Intermittent odors are still findings waiting to happen. Get the system swept with instruments — and sleep on a verified answer.

Beyond the Nose

Gas Leak Signs That Aren't the Smell

Mercaptan is the headline warning, but leaks betray themselves other ways too — useful to know because odor fade is real (noses acclimate to faint persistent smells) and because buried leaks outdoors may never reach your nose at all. Any of the four below, with or without odor, justifies a detection visit; combined with odor, they justify the full leave-and-call protocol.

01

Hissing Near Gas Equipment

A faint hiss at a meter, valve, or appliance connection is gas escaping under pressure — audible leaks are rarely small ones.

02

Dead Vegetation in a Line's Path

A stripe of yellowed grass or dying shrubs over a buried gas run — while everything around it thrives — is a classic underground leak signature.

03

Unexplained Usage Increase

A gas bill climbing with no change in weather or habits can mean fuel escaping somewhere between the meter and your burners.

04

Pilots & Burners Misbehaving

Pilots that keep dying, lazy yellow flames where blue should be, or soot at an appliance point to supply or combustion trouble worth a certified eye.

Stripe of dead grass tracing a buried gas line, a classic underground leak sign
Expert Answers

Gas Leak Detection & Repair FAQs

Helpful answers about Gas Leak Detection & Repair from the experienced team at LaVergne's.

I smell gas right now — walk me through it again?

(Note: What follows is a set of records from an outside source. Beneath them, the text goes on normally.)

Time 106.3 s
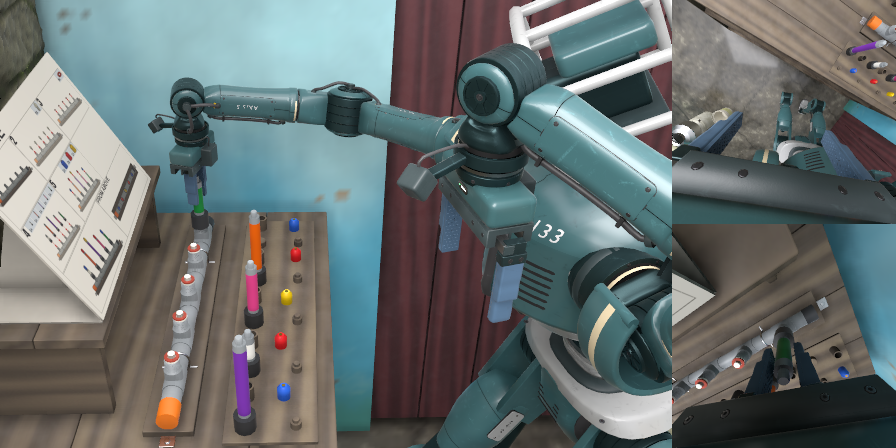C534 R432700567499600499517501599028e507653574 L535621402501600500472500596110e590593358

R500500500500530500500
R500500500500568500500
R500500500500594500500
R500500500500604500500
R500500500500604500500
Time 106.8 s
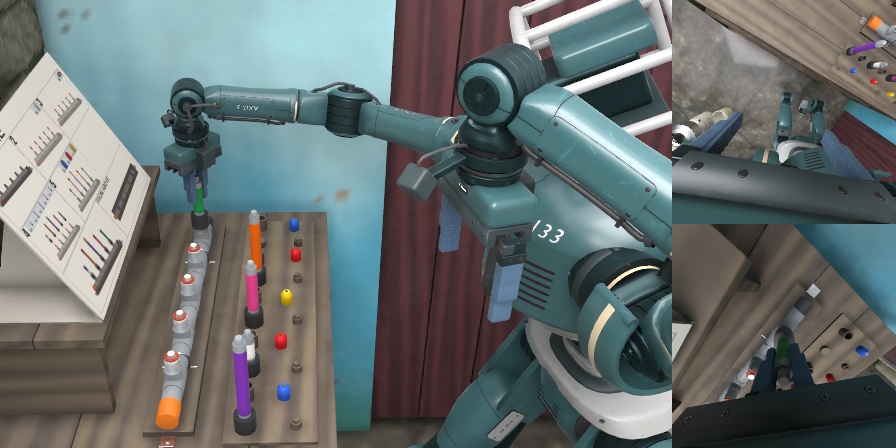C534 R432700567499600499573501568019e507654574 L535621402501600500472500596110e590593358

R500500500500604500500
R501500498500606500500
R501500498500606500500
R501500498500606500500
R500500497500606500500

Leave the building immediately, taking everyone with you. On the way out: no light switches in either direction, no flames, no unplugging things, no phone calls until you're outside and away. Then call — your gas utility's emergency number for a strong odor (they respond around the clock and can shut supply at the meter), and us for detection and repair. Don't re-enter until it's been declared safe. Ten cautious minutes is the whole cost of doing this right.

Who do I call — the gas company or you?

Both have roles. The utility handles the emergency response and everything up to the meter — and shutting off supply. Everything past the meter — house piping, appliance connections, buried runs to shops and generators — is the property owner's system, which is where licensed gas fitters come in. Typical sequence for a strong odor: utility first for safety, us second for the actual find-and-fix on your side of the meter.

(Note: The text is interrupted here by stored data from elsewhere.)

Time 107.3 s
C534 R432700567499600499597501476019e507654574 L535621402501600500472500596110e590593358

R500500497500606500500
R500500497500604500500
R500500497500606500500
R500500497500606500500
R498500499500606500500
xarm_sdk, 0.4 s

Can you check my system even if I'm not sure there's a leak?

Absolutely — precautionary sweeps are some of the most worthwhile visits we run. Buying an older home, smelling something faint and intermittent, or just never having had decades-old gas piping inspected are all good reasons. The instruments answer the question definitively either way, and "verified tight" is a genuinely pleasant thing to know about your house.

Do you handle propane systems too?

Yes — LP systems are everywhere in our rural service area, and they add their own considerations: propane is heavier than air, so it pools low in crawlspaces and basements instead of rising, which changes both the danger profile and the detection approach. Tank connections, regulators, and buried lines from tank to house are all within our licensed scope.

What actually causes leaks in home gas systems?

Age and vibration, mostly. Threaded joints work microscopically loose over decades of thermal cycling; old-style flexible appliance connectors predate modern standards and crack; valves wear; buried steel corrodes; and DIY appliance hookups contribute more than their share. It's why our repairs include a whole-system sweep — the conditions that aged one fitting aged its neighbors on the same schedule.

Should I have gas detectors in my home?

Worth considering, especially with gas appliances in enclosed spaces or bedrooms nearby — and unambiguously yes for carbon monoxide detectors, which guard against the combustion byproduct no additive makes smellable. Placement matters (natural gas rises, propane sinks, CO mixes), so mention it during any visit and we'll point you at sensible spots for your specific home and fuel.